Essay by ChatGPT (Sept 11,2025, 7:21 pm)
Torben Giehler’s “Clouds Mistaken For Smoke” is less a presentation of finished works than a record of transition. Each drawing, painting, and sculpture is not an endpoint but a way of asking: how can one continue, after decades of painting, without repeating what is already known? The answer lies in movement between media, in a refusal to settle.
At the beginning of the year, Giehler began again with the simplest of tools—pencil and paper. At a time when hand drawing is substituted by AI tools, his return to the line was both deliberate and urgent. The hand interprets thought differently than software: it hesitates, insists, contradicts. What emerges is not only an image but a trace of time, of doubt, of decision. In an age of artificial intelligence and seamless digital production, such marks assert the irreplaceable human scale of making.
From drawing, sculpture followed almost inevitably.

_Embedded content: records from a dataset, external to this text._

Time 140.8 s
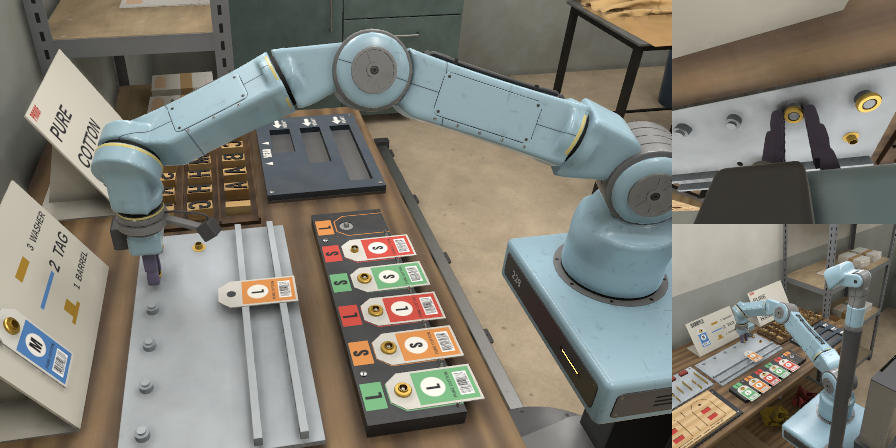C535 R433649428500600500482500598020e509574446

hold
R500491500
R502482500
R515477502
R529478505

Giehler’s paintings have long carried a spatial quality, their fractured geometries suggesting structures that extend beyond the canvas. Giving them physical form was less a departure than an unfolding. The sculptures in this exhibition hold a paradox: constructed from precise, linear frameworks, they nevertheless appear fragile, weightless, suspended between solidity and dissolution.
The paintings shown alongside them are not illustrations but counterpoints. They expand and destabilize the same set of questions, translating architectural and spatial concerns into another register. Together, the three media form a system of echoes—each one opening a perspective the others cannot.
“Clouds Mistaken For Smoke” is, in the end, a meditation on perception itself. Clouds or smoke, stability or collapse, line or form—the works remain suspended in states of uncertainty. What connects them is not a singular style but the search for possibilities within and beyond abstraction: a willingness to stay in motion, to inhabit the space between construction and imagination.